Since I wrote that comment I've experienced this first hand (I was on a business trip to Buenos Aires last week.) In real life it's actually pretty easy to get used to, once you know the "dj" or "zh" sound is a "ll" or "y". I was only there for a week, and I was using it myself by the time I left.

Maybe this is a conscious decision by duolingo to expose us to both pronunciations. It's noticable that they don't seem to use the castillian lisp pronunciation for "z" at all though... Along with the fact that they ignore vosotros, there seems to be a definite tendancy to promote the latin american version of spanish.... which is fair enough, as it's probably more useful for most people.


Yes, I was in Buenos Aires between july,15 and 25 too and I've noted that they use "vos" a lot. A thing that doesn't exist in duolingo. The pronunciation of "ll" with "J" sound is a Buenos Aires castellano accent. If you go to Cordoba, Mendoza, Patagonia, Colombia, Panama or Cuba. It has the sound of "CH".


Where does it have the Y sound? Primarily Mexico?


I think so. Cos If you hear Mana's Music "No ha parado de llover", you can hear "LL" with "y" sound. But I've never been in Mexico before. I do this comment based in a mexican band music.


In Madrid the word "y" is pronounced just like English. However, in most of the countries in latin america it is pronounced like g. In Argentina it is like sh


tell me about is i just failed the lesson near the end because of this makes me want to punch my screen


why do I need an A here? It is not referring to a person but a house.


It's a preposition. Some verbs have the action of a preposition built into them like MIRAR in which you don't use "a." Miro television, por ejemplo.


Home or house. Both work in English, anyway


My house is a house. My home may one day be a tent, a car or a motel room. Home is wherever I lay my head,


In Spanish, casa = home, even if it is an apartment (piso), as well as house. There is another word for home = hogar, but it has more restricted usage.


When would you use venir and when would you use llegar? Unless I have them confused, they have the same general definition, no?


With the Spanish sentence, they are using the verb llegar, right? But it is translated into English as 'comes' because some people do not say 'she arrives at your house', but I would. Anyway, the verb venir is used when someone comes to the place of the person who is doing the speaking. In the sentence, this does not happen that way. You could say 'she comes to my house today'. 'Ella viene a mi casa hoy' (you can use llegar too, but you can't use 'venir' in the given sentence.


This sentence has created a lot of discussion. For my own benefit (and perhaps others) I want to point out that here Duo uses llega correctly as "comes" when using to. Earlier they used arrive to which I think should be arrive in or arrive at. Secondly we have the preposition of movement 'the subject has movement toward the object' which is why we need 'a' it isn't a personal 'a'. I believe that 'a casa' = home and 'casa' = house. BUT based on this thinking I don't know how to say "she comes to your home"? Perhaps its all interchangable. I know 'hogar' is in some dictionaries but not all.

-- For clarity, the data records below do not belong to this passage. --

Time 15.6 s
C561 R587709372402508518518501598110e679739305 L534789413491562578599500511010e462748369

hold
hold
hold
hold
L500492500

Why can't you say "She arrives to your house"?


It's just not good English, but so long as you get the general idea of what is going on, you're doing just fine on here. It's the literal translation, but sounds weird.


Yes - you can "arrive at" somewhere, or "go to" somewhere, but "arrive to" sounds strange to native English speakers.


What about "She arrives at your place", wouldn't it be more idiomatic?


How will I know whether "tu" is "your" or "her"? "llegar" means "to arrive" at the same time, doesn't it?


The word "tu" always means "your", I think you're getting it confused with "su" which can mean just about anyone - his/her/your/its/their.